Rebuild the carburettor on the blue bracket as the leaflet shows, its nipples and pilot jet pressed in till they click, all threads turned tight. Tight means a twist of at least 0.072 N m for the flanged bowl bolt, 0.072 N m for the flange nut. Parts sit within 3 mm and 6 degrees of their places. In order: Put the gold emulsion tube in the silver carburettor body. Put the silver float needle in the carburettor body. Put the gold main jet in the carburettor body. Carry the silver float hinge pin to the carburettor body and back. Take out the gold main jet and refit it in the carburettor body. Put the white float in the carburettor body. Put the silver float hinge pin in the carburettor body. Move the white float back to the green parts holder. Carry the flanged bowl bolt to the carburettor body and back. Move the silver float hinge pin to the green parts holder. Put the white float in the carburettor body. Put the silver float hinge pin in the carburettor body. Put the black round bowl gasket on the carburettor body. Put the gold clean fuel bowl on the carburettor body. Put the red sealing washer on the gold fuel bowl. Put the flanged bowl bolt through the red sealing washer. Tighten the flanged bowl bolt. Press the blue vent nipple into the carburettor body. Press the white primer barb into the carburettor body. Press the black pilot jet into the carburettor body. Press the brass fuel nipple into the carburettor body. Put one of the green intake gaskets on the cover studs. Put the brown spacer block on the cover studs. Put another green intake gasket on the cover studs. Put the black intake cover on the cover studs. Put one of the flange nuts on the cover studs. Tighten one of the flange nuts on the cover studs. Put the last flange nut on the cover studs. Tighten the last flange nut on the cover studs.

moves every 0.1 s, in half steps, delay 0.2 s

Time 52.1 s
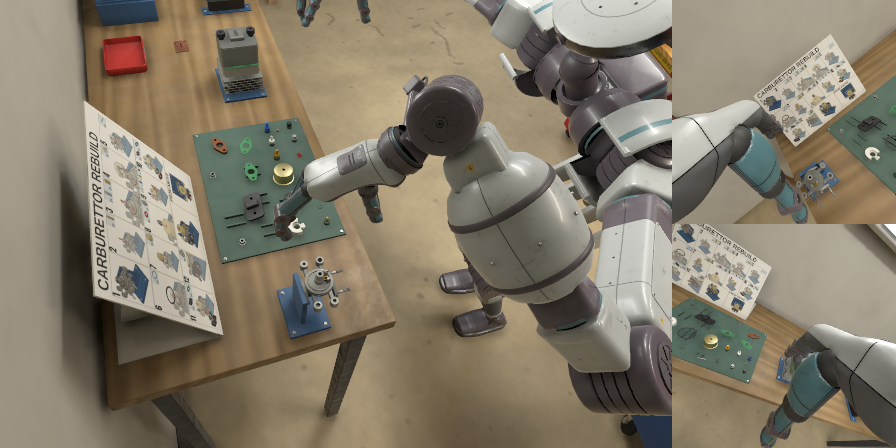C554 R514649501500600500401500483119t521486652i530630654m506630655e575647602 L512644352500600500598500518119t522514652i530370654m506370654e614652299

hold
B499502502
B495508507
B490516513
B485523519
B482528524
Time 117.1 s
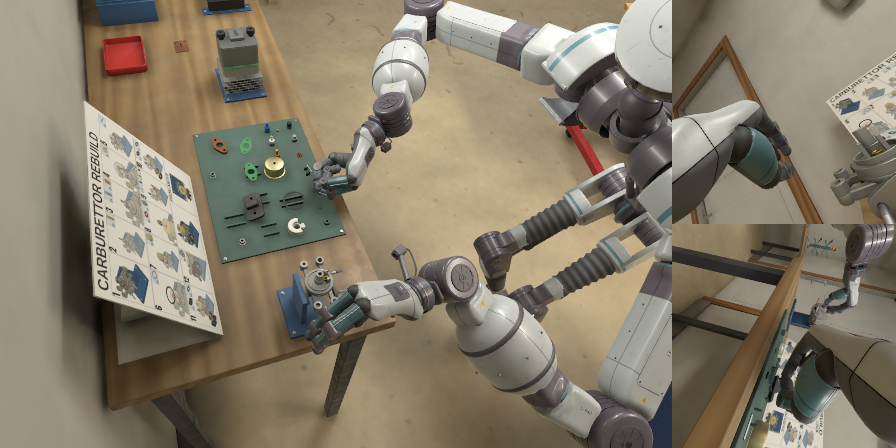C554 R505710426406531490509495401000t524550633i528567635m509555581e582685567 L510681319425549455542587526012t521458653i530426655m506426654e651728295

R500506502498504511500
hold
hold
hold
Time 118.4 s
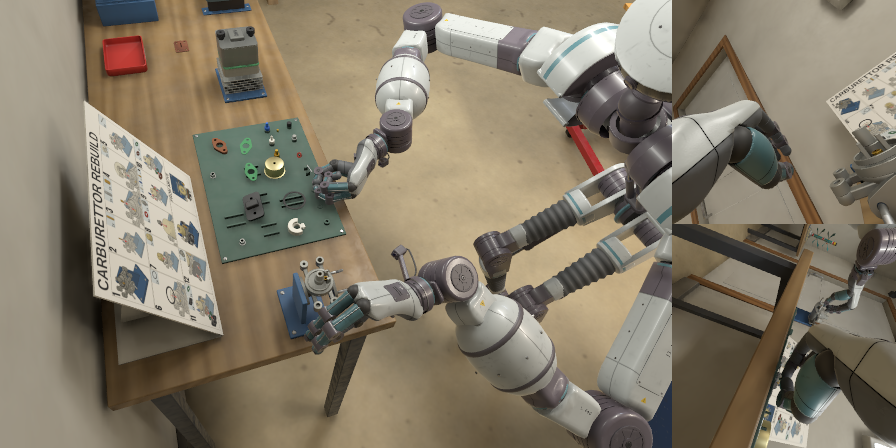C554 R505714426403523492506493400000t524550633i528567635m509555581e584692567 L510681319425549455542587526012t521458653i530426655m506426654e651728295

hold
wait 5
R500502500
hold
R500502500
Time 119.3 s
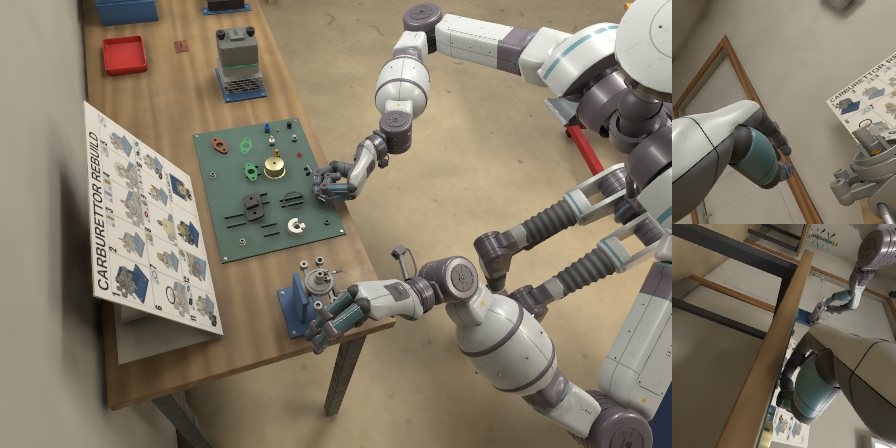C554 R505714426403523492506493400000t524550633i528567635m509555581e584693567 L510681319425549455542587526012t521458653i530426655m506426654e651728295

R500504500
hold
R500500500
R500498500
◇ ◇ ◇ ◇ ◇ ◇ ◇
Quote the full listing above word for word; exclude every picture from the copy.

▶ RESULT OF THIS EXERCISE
Rebuild the carburettor on the blue bracket as the leaflet shows, its nipples and pilot jet pressed in till they click, all threads turned tight. Tight means a twist of at least 0.072 N m for the flanged bowl bolt, 0.072 N m for the flange nut. Parts sit within 3 mm and 6 degrees of their places. In order: Put the gold emulsion tube in the silver carburettor body. Put the silver float needle in the carburettor body. Put the gold main jet in the carburettor body. Carry the silver float hinge pin to the carburettor body and back. Take out the gold main jet and refit it in the carburettor body. Put the white float in the carburettor body. Put the silver float hinge pin in the carburettor body. Move the white float back to the green parts holder. Carry the flanged bowl bolt to the carburettor body and back. Move the silver float hinge pin to the green parts holder. Put the white float in the carburettor body. Put the silver float hinge pin in the carburettor body. Put the black round bowl gasket on the carburettor body. Put the gold clean fuel bowl on the carburettor body. Put the red sealing washer on the gold fuel bowl. Put the flanged bowl bolt through the red sealing washer. Tighten the flanged bowl bolt. Press the blue vent nipple into the carburettor body. Press the white primer barb into the carburettor body. Press the black pilot jet into the carburettor body. Press the brass fuel nipple into the carburettor body. Put one of the green intake gaskets on the cover studs. Put the brown spacer block on the cover studs. Put another green intake gasket on the cover studs. Put the black intake cover on the cover studs. Put one of the flange nuts on the cover studs. Tighten one of the flange nuts on the cover studs. Put the last flange nut on the cover studs. Tighten the last flange nut on the cover studs.

moves every 0.1 s, in half steps, delay 0.2 s

Time 52.1 s
C554 R514649501500600500401500483119t521486652i530630654m506630655e575647602 L512644352500600500598500518119t522514652i530370654m506370654e614652299

hold
B499502502
B495508507
B490516513
B485523519
B482528524
Time 117.1 s
C554 R505710426406531490509495401000t524550633i528567635m509555581e582685567 L510681319425549455542587526012t521458653i530426655m506426654e651728295

R500506502498504511500
hold
hold
hold
Time 118.4 s
C554 R505714426403523492506493400000t524550633i528567635m509555581e584692567 L510681319425549455542587526012t521458653i530426655m506426654e651728295

hold
wait 5
R500502500
hold
R500502500
Time 119.3 s
C554 R505714426403523492506493400000t524550633i528567635m509555581e584693567 L510681319425549455542587526012t521458653i530426655m506426654e651728295

R500504500
hold
R500500500
R500498500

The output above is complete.